Die Beklagte ist der Ansicht, das Berufungsgericht hätte zu Unrecht nicht ihr Vorbringen und die darauf gestützten Verfahrens- und Feststellungsmängel berücksichtigt, dass einer ihrer Mitarbeiter den Kläger am 3. 6. 2011 trotz Krankenstand gebeten habe, bei einer Arbeit (EDV-Verkabelung) zu helfen, die jedenfalls keinerlei Auswirkungen auf Fuß- oder Rückenschmerzen gehabt hätte. Der Kläger habe dies abgelehnt. Damit zielt die Beklagte offenbar auf die Geltendmachung einer Pflichtverletzung durch den Kläger iSd § 82 lit f GewO 1859 ab.

Das Fernbleiben vom Dienst ist gerechtfertigt, wenn der Dienstnehmer tatsächlich krank und arbeitsunfähig ist (RIS-Justiz RS0029527 [T2]). Daneben kann eine Pflichtverletzung vorliegen, wenn der Arbeitnehmer zwar krankgeschrieben ist, aber nicht auf die Richtigkeit der Feststellung der Arbeitsunfähigkeit vertrauen darf; dies wäre etwa der Fall, wenn der Arbeitnehmer die ärztliche Bestätigung durch bewusst unrichtige Angaben gegenüber dem Arzt erwirkt hätte (vgl RIS-Justiz RS0028875). Die Pflichtverletzung muss, um eine darauf gestützte Entlassung zu rechtfertigen, schuldhaft erfolgen. Als Schuldform reicht Fahrlässigkeit aus, doch muss dem Arbeitnehmer bei Anwendung pflichtgemäßer Sorgfalt die Pflichtwidrigkeit seines Verhaltens erkennbar sein. Lehnt ein Arbeitnehmer eine ihm aufgetragene Arbeit in der irrigen Meinung ab, er sei zu ihrer Durchführung nicht verpflichtet, obliegt ihm der Nachweis, dass er sich über seine Verpflichtung trotz Anwendung der pflichtgemäßen Sorgfalt in einem Irrtum befunden habe (RIS-Justiz RS0060748).

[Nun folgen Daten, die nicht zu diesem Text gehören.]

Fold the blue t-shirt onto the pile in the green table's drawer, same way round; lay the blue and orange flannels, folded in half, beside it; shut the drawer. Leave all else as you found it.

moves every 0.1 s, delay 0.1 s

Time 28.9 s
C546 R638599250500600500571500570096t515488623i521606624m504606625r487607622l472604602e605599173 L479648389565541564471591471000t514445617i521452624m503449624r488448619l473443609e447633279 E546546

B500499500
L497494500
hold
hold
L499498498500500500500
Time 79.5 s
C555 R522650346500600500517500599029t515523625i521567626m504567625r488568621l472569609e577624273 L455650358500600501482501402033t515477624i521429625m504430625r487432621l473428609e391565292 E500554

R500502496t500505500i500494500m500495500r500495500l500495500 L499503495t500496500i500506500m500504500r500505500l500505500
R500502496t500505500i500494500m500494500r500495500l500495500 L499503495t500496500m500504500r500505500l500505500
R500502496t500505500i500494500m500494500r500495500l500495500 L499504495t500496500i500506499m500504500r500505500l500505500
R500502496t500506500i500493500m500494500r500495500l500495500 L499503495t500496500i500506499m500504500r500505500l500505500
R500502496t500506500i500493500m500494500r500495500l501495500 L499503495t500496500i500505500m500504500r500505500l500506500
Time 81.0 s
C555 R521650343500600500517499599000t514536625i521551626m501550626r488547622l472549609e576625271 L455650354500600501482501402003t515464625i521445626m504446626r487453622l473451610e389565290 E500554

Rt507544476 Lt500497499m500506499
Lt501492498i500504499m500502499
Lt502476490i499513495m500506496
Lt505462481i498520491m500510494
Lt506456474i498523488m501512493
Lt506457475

Selbst wenn der Kläger objektiv in der Lage gewesen wäre, die ihm von der Beklagten Anfang Juni aufgetragenen Arbeiten zu verrichten, gehen aus dem festgestellten Sachverhalt keine Umstände hervor, die auf ein entsprechendes Verschulden des Klägers schließen ließen. Soweit die Beklagte in ihrer Berufung zu diesem Punkt die Ersatzfeststellung begehrte, dass dem Kläger Anfang Juni 2011 objektiv und subjektiv die Erbringung der Kabelverlegungsarbeiten möglich gewesen wäre, war das Berufungsgericht der Ansicht, dass die Beklagte dazu kein ausreichendes erstinstanzliches Vorbringen erstattet hatte. Die Frage, ob im Hinblick auf den Inhalt der Prozessbehauptungen eine bestimmte Tatsache als vorgebracht anzusehen ist, ist jedoch eine Frage des Einzelfalls, der zur Wahrung der Rechtseinheit, Rechtssicherheit oder Rechtsentwicklung keine erhebliche Bedeutung zukommt. Auch ob das bisher erstattete Vorbringen so weit spezifiziert ist, dass es als Anspruchsgrundlage hinreicht beziehungsweise wie weit ein bestimmtes Vorbringen einer Konkretisierung zugänglich ist, ist eine Frage des Einzelfalls (RIS-Justiz RS0042828), die hier vom Berufungsgericht in zumindest vertretbarer Weise beantwortet wurde. Zu der von der Beklagten begehrten Ersatzfeststellung, dass die Kabelverlegungsarbeiten vom Kläger lediglich eine Tätigkeit im Gehen, Stehen bzw Sitzen erfordert hätten, sei im Übrigen nur darauf hingewiesen, dass nach Aussage des Arztes beim Sitzen gerade auch der beim Kläger verletzte hintere Teil des Meniskus belastet worden wäre und ein Patient vor der Operation auch im Stehen nicht arbeitsfähig ist (ON 12 S 4).

Mangels einer Rechtsfrage von der Qualität des § 502 Abs 1 ZPO ist die Revision daher zurückzuweisen.